Web Servers Load Balancing with F5 BIG-IP.
Implement and maintain Local/Wide Area Network over 13 branches.
Configured RIP, OSPF and Static routing on Juniper M and MX series Routers.
Worked in Configuration and extension of VLAN from one network segment to other segment between different vendor switches (Cisco, Juniper).
Design and implement Catalyst/ASA Firewall Service Module for various LAN’s.
Key contributions include troubleshooting of complex LAN/WAN infrastructure that include routing protocols EIGRP, OSPF & BGP.
Configured Client VPN technologies including Cisco’s VPN client via IPSEC.
Configure switch VLANs and inter-switch communication. Build and setup network Laboratory.
Actively involved in troubleshooting on network problems with Wire shark, identifying and fixing problems.
Reliance, India Jan 2010- Aug 2011
Designation: Network Engineer
Worked primarily as a part of the security team and daily tasks included firewall rule analysis, rule modification and administration
Remediation of firewall rules from checkpoint firewalls to Cisco ASA firewalls, installing and configuring new juniper EX, MX, SRX (Next-Generation Firewall) series firewalls to meet day to day work.
Adding and removing checkpoint firewall policies based on the requirements of various project requirements.
Also involved in Configuration of Nexus 7010 including NX-OS Virtual Port Channels, Nexus port profiles, Nexus Version 4.2 and 5.0, Nexus VPC peer links.

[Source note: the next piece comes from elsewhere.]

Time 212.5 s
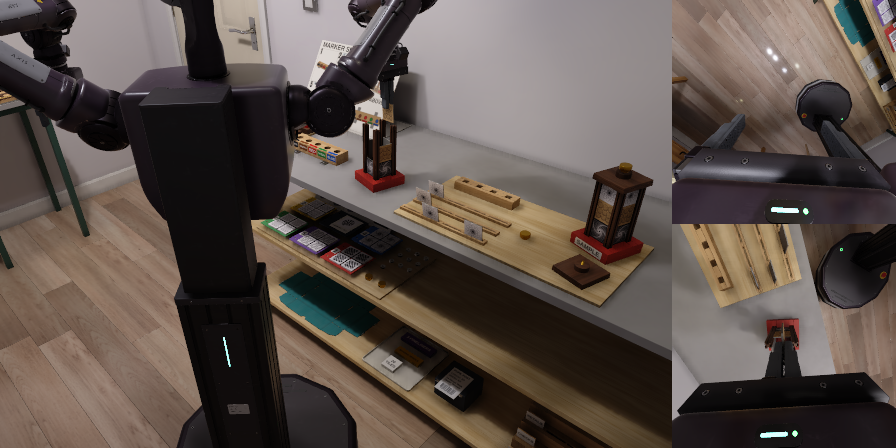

5. Worked on load balancers like F5 10050s, 10250v, GTM 2000s, 2200s to troubleshoot and monitor DNS issues and traffic related to DNS and avoid DDoS.
Deployment of Palo Alto firewall into the network. Configured and wrote Access-list policies on protocol-based services.

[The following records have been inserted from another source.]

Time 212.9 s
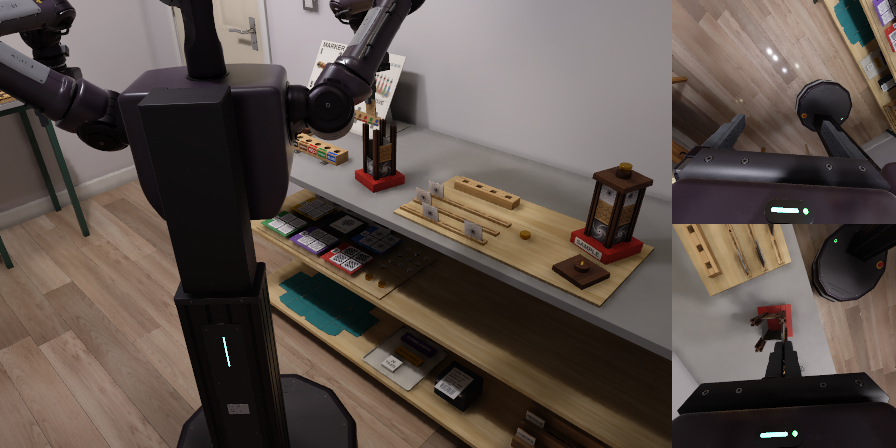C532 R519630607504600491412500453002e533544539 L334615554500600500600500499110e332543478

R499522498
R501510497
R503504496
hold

Maintain and configure Cisco ACS devices to support AAA security for both external remote access and internal wireless connectivity.
Maintained and provided support for LAN/WAN infrastructure as needed. This included working on specific hardware such as switches, routers, PIX, wireless APs, VPN Concentrators, frame relay, IPsec VPN and other entities.
User admin on the firewalls, adding and deleting users as they come and go.
Installed and configured workstations for IP based LAN.
Installed and configured DHCP Client/Server.